Na szczęście w naszą sprawę wdaje się Irina, przyciągnięta zapachem skarpetek Daniela, ubrany jest cały na czarno, ale skarpetki ma żółte, w minionki, śmierdzące ładnie chłopcem. Irina kładzie się wręcz na nich, też lubi ten zapach. Jak ma na imię, ile ma lat?, dwanaście?, pyta Daniel, zgadłeś!, cieszę się, choć dwunastu jeszcze nie skończyła, skąd wiedziałeś? Moja też ma dwanaście, mówi, ma na imię Kropka, bo jest biała w czarne kropki, ale się zestarzała ostatnio, ledwo chodzi. Irina jakby słysząc to, zrywa się nagle i popisowo wskakuje na parapet, Daniel jest zachwycony.
Siedzenie z kimś tak pięknym jest straszliwie męczące, niby mógłbym tak siedzieć cały czas, ale z drugiej strony nudzę się, samym sobą, czuję się nudny i nic na to nie poradzę. Rozmowa schodzi na bycie warszawiakiem, bo on jest warszawiakiem z dziada pradziada, jego dziadek nosił pieniądze wyłącznie w kieszeni, nigdy nie miał portfela, on tak samo. Też noszę pieniądze w kieszeni, mówię. Zauważyłem, mówi, w sklepie. I znów siedzimy i tak na siebie patrzymy, doprowadzony tym do ostateczności puszczam płytę, pierwszą z brzegu, są to Sonaty kościelne Mozarta, dużo masz tych płyt, mówi Daniel. Dużo, bo o nich piszę, mówię, piszę o muzyce do gazet. Jesteś DZIENNIKARZEM? – Daniel podekscytowany – może znasz kogoś, kto robi fajne zdjęcia? Bo wiesz, ludzie często mi mówią, nawet zbyt często… że jestem ładny. Ostatnie słowa wypowiada wręcz szeptem, zawstydzony, jesteś piękny, mówię mu i czochram go po włosach, czemu poddaje się z zaskakującą przyjemnością, włosy ma czarne i sztywne jak druciki. Przychodzi mi na myśl Ada, która mogłaby mu zrobić parę „artystycznych” zdjęć swoim aparatem, mówię, że mam taką koleżankę fotografkę. Mógłbym zostać modelem, myślisz? Mógłbyś, a nawet powinieneś.

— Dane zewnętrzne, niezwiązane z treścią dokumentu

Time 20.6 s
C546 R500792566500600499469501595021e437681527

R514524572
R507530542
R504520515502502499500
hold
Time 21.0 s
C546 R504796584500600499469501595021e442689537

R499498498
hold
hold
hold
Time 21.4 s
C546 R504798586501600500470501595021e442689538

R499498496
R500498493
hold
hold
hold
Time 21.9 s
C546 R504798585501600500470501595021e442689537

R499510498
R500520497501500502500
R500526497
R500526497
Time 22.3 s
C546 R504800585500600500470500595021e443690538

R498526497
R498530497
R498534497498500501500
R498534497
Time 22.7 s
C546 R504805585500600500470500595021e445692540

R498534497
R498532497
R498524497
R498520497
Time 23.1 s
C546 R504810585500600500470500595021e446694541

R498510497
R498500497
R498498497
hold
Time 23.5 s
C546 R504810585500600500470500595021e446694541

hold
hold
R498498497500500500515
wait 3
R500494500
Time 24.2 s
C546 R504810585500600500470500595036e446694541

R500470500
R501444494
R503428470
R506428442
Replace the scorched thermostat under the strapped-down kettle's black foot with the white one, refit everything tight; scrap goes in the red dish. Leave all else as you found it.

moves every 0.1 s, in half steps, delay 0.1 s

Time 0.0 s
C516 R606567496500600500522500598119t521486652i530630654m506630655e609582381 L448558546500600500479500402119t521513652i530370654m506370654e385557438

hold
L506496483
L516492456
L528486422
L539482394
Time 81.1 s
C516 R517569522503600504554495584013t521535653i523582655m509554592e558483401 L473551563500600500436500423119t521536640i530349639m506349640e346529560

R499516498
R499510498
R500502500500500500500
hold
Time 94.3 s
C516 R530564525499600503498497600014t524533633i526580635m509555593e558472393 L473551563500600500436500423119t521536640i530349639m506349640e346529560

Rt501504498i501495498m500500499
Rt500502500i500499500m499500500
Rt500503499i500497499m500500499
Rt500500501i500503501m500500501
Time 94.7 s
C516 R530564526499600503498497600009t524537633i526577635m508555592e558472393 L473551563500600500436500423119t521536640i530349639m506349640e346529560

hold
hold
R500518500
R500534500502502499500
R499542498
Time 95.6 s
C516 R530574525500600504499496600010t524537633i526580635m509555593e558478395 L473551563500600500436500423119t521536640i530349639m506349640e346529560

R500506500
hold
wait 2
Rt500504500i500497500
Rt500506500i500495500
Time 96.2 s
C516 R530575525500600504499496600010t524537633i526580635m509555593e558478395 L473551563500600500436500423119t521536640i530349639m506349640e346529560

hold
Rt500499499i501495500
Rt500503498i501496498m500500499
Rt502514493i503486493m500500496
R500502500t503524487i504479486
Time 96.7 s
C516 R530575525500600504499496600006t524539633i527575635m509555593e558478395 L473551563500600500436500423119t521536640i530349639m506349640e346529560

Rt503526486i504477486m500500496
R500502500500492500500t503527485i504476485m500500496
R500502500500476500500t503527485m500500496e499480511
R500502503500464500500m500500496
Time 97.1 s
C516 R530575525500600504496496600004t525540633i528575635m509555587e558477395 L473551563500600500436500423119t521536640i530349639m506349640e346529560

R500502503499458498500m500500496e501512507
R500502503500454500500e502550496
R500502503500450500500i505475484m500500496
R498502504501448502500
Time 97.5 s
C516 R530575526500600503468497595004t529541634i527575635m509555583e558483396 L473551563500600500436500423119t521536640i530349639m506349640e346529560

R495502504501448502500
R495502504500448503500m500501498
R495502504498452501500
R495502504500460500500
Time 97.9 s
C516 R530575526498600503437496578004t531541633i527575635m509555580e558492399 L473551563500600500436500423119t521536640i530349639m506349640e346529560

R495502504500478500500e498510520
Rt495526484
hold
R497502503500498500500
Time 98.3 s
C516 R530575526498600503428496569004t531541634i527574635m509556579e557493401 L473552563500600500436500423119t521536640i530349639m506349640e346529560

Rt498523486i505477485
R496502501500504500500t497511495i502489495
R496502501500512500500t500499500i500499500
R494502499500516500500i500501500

Patrzymy znów na siebie, ja na niego z miłością, on na mnie z jakąś nadzieją, pytam go o numer telefonu, ale on nie ma telefonu, kiedyś się trudnił handlem telefonami, a w tym zawodzie niebezpiecznie mieć swój telefon. Nalewa sobie wódki, stukamy się, twoje zdrowie, mówi, i twoje, odpowiadam, ja mam dwadzieścia jeden lat, mówi, mnie zdrowie niepotrzebne. Pijemy, po czym zrywa się, wzywają go obowiązki barmana, choć ledwo się trzyma na nogach, wstaje i zaraz przewraca się na krzesło i łamie je w drobny mak, jest od niego twardszy, co czuję podnosząc go z ziemi, twardy i ciężki, jakby zrobiony ze złota i drogich kamieni. Wychodząc, bierze ze sobą resztę wódki, ściskamy się jak przyjaciele, już jest na schodach, ale wraca i jeszcze raz się ściskamy, jeszcze mocniej. Butelka stłukła mu się na parterze, potem jeszcze przez parę dni leżały te szkła i śmierdziało żubrówką. A ja postanowiłem wkręcić żarówkę, w absolutnych ciemnościach nie było to łatwe, omal nie spadłem z krzesła.